Domestic equity funds are an important aspect of the market.


Domestic equity funds are losing strength in the domestic public offering fund market. This is mainly due to the declining preference for the domestic stock market, which leads to instability even in areas of indirect investment. This impact is also attributed to the fact that it has been overshadowed by bond funds which have seen significant growth in recent years and by various thematic foreign equity funds.


According to fund rating agency FnGuide on April 29, the fixed amount of domestic equity funds stood at 47.18 trillion won ($34.31 billion) as of April 26. It is behind the national bond funds, which amount to 47.55 trillion won. Since the reversal first occurred based on the April 19 closing price, the same trend has continued.


The fixed amount, representing investment capital entrusted by subscribers to fund management for investment purposes, reflects capital outflows when they decrease. At the end of last year, these figures stood at 47.26 trillion won and 40.96 trillion won respectively, reflecting a difference of 6.31 trillion won. This disparity was even greater at the end of 2022, amounting to 18.21 trillion won, compared to 12.4 trillion won at the end of 2021.


Among domestic equity funds, the gap has narrowed significantly in the active category.
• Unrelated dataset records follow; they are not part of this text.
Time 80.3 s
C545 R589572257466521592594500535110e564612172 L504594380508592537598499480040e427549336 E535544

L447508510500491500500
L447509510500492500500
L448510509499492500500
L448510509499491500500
The total fixed amount of all funds, which was 15.23 trillion won at the end of 2022, fell more than 9 percent to 13.84 trillion won as of April 26, a period of about four months. Meanwhile, the amount set for index funds increased 3.2 percent from 32.3 trillion won to 33.34 trillion won during the period.


An asset management industry executive said: “Investors are concerned about possible sudden revelations regarding issues such as corporate governance and unfair trading in domestic stocks. There is also a perception that index products, such as exchange-traded funds (ETFs) that track major indexes, end up outperforming over the long term. Comparing the returns of the last two years, active and index funds show returns of 3.24 percent and 6.97 percent, respectively.
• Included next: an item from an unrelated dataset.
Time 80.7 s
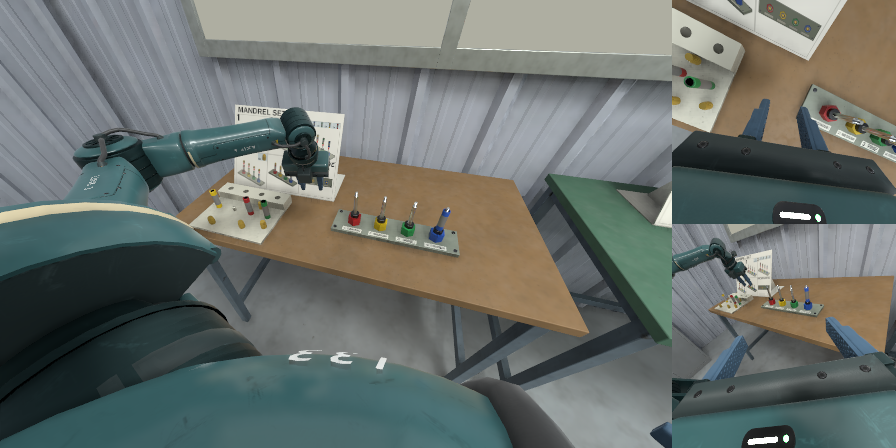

The situation with ETFs is no different. The net asset value of domestic stock products increased 23.9 percent to 46.27 trillion won from 37.34 trillion won in the same period. However, domestic bond products saw a significant increase of 134.8 percent, from 11.64 trillion won to 27.33 trillion won. Likewise, foreign stock proceeds also jumped more than 72 percent, from 17.94 trillion won to more than 30.94 trillion won.


In particular, ETFs themselves are treated as individual listed stocks. This characteristic brings them closer to competitive products than to entities that develop in parallel with actions.


Basically, this is interpreted as the result of a lack of confidence in the domestic stock market, which has shifted to indirect investment vehicles such as funds. The “Korean discount,” which refers to the undervaluation of the Korean stock market, is seen as a factor that continues to hamper the fund market.


According to the Korea Stock Exchange, the annual purchasing amount in the domestic stock market, which stood at 6.769 trillion won in 2021, fell to 3.914 trillion won in 2022. Although it recovered to 4.809 trillion won last year, it is still below 5.0 trillion won. won the mark.


Rapid increases in policy and market interest rates over the past two to three years have led to an expansion of individual preferences for bond investments. Additionally, the emergence of consumer offering funds and ETFs investing in sectors such as materials, parts and equipment, as well as emerging markets that were previously difficult to access, has also contributed to a relative decrease in the factors that determine investments in domestic stocks.